The idea of working through incentive rather than punitive measures may be worthy of consideration for your business in general. A punitive business environment at best causes employees to think more in terms of meeting minimum expectations than in terms of exceeding expectations. In more serious cases, a punitive environment discourages employees from taking potentially productivity-increasing risks, on the grounds that such risks might "get them in trouble". At worst, a punitive environment actually turns good employees into bad ones by implicating them unfairly in infractions with no possibility of appeal. Punitive-centric employee assessments give you a powerful ability to ferret out bad employees, true, but is that power worth such a large hit to company morale?

Instead, it's often prudent--if finances permit it--to offer various incentives for exceptional levels of production or customer service. If an employee's excellent service wins your business a lifelong customer, your potential earnings might easily outweigh the cost of providing that employee an extra paid vacation day per year, or a small bonus to his or her paycheck. You might also set up fast-track promotion systems for employees who meet a certain standard of service, however it's assessed.

This ensures that your most dedicated, valuable employees will have a strong motivation to continue producing, as well as ensuring that they naturally move to positions of increased responsibility within the company. If you can afford to provide these incentives, your company can become more productive overall, your good employees become still better, and even your bad employees, appropriately motivated, may see some reason to mend their ways and start contributing to your business, rather than draining it.

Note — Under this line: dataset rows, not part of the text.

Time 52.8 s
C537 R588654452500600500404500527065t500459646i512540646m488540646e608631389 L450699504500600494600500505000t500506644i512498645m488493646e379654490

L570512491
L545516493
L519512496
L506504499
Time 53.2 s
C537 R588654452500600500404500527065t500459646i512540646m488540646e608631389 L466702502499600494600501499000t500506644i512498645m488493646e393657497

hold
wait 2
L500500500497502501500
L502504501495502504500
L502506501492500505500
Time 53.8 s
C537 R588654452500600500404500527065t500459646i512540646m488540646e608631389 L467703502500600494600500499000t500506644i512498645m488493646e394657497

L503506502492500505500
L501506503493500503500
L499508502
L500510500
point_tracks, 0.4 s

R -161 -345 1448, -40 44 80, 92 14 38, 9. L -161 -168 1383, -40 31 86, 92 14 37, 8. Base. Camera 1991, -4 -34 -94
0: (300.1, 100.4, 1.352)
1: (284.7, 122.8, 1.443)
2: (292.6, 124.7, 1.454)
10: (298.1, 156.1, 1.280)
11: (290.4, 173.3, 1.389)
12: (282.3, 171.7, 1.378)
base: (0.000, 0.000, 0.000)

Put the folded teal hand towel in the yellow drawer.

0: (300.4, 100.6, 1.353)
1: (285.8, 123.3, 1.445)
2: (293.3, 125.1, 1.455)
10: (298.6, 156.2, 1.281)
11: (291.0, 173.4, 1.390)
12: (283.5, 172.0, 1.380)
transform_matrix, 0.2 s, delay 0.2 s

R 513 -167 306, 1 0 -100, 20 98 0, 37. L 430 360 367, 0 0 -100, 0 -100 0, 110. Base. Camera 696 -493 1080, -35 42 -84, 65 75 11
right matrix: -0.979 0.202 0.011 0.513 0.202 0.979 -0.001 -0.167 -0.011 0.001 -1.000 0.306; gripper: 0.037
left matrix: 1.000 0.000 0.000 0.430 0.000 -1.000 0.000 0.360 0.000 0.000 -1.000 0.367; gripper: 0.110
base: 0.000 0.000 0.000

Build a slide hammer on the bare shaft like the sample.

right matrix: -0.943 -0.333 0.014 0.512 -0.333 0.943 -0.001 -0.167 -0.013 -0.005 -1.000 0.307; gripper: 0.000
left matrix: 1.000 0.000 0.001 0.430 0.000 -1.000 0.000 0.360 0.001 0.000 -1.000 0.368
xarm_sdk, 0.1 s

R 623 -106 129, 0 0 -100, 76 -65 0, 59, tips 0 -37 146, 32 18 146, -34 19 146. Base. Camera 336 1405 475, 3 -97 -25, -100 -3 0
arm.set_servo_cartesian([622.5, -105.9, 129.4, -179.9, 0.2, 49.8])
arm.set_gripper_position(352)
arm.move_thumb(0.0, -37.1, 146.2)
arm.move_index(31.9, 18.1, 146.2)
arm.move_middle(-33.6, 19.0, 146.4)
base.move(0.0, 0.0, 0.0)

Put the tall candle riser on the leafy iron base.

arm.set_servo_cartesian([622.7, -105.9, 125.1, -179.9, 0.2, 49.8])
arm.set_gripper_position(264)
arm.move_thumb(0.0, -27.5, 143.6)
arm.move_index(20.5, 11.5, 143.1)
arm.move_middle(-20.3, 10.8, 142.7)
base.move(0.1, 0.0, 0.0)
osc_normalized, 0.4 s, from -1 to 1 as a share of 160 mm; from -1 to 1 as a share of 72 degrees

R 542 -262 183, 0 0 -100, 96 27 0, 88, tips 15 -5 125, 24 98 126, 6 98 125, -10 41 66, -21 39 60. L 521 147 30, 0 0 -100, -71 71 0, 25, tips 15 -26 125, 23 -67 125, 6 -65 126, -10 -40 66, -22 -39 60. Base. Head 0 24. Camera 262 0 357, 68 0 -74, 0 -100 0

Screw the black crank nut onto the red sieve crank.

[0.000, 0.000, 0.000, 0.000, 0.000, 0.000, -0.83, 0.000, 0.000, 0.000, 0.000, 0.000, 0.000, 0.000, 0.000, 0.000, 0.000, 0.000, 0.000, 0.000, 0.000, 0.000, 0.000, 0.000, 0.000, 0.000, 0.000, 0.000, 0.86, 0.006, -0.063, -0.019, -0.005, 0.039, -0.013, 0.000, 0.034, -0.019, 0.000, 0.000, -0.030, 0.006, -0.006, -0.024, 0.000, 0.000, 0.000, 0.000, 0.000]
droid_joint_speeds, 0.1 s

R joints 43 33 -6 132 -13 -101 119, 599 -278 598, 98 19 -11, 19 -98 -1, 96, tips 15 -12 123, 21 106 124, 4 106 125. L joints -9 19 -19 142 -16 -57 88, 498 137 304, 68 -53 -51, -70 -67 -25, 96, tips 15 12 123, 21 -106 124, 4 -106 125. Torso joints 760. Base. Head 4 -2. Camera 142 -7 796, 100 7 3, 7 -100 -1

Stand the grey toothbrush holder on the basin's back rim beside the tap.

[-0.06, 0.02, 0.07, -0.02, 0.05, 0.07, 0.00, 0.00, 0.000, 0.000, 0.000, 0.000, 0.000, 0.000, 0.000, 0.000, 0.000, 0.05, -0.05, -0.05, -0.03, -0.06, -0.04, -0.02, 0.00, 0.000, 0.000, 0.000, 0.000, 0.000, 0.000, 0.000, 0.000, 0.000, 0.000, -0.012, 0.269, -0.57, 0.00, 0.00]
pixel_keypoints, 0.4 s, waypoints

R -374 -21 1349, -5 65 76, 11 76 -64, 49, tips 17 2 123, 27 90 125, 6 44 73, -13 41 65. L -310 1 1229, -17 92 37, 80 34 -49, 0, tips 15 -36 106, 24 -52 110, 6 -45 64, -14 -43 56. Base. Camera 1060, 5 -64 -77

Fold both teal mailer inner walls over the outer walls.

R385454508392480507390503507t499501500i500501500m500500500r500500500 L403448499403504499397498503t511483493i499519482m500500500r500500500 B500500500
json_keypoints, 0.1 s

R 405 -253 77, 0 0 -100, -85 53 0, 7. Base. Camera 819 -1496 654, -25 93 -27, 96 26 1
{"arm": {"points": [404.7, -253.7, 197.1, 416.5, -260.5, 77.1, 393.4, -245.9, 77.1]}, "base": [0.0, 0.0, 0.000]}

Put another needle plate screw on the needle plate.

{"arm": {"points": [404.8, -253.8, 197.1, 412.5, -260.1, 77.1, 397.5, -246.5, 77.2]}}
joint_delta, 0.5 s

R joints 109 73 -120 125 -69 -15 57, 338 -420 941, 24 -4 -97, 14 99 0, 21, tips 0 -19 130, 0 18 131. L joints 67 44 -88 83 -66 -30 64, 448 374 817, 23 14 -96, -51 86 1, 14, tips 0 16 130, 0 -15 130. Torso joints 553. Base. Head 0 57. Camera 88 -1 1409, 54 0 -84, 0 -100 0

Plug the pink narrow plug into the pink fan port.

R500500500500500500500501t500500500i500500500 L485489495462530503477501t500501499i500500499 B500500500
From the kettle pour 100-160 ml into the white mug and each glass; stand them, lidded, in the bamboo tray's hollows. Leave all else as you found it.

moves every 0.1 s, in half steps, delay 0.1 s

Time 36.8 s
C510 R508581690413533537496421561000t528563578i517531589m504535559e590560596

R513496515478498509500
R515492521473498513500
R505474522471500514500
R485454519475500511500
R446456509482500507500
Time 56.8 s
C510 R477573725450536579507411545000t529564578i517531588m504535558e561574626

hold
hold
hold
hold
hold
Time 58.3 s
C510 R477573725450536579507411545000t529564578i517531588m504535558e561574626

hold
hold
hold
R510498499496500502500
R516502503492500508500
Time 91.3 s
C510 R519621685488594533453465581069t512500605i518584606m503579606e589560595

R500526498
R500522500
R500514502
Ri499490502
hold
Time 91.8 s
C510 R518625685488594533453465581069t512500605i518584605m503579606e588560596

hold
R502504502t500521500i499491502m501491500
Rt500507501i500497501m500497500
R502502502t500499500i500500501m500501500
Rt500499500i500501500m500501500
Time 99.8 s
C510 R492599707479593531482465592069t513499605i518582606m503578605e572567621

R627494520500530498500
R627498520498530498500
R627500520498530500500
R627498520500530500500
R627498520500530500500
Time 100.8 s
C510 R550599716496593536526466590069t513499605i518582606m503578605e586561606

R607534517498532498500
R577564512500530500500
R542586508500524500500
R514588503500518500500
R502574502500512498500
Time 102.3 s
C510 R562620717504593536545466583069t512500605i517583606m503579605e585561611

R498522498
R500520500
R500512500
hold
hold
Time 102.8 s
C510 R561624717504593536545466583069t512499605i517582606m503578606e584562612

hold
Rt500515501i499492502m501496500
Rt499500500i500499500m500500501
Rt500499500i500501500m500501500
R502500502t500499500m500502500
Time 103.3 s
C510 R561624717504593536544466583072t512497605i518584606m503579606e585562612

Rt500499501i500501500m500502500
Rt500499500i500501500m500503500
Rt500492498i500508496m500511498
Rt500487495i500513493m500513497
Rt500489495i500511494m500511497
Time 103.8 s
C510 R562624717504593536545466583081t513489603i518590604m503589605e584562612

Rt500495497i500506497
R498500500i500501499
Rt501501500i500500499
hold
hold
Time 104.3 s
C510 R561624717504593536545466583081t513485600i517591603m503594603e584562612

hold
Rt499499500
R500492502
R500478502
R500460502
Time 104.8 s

But as valuable as an incentive-based business environment can be--and as unpleasant as firing employees usually is--it's important not to shirk from firing if it's necessary. If assessment procedures are too rigorous, we end up firing good employees, true. But if they're too slack and forgiving, we end up retaining bad ones. As with the other balancing acts of business, only an individual business owner or policymaker can determine exactly how many chances an employee should get before being dismissed. But that determination must be made in order to prevent major losses in productivity, liability concerns, or a negative reputation for your business overall.

A business is, in a very real sense, only as good as its employees. And if you have bad employees, it's important to get rid of them as efficiently as possible. But it's equally vital to make sure that in seeking efficient systems of firing, you don't blind yourself to the costs that come with efficiency--and the potential advantages to be gained by taking a more tolerant, incentive-driven path.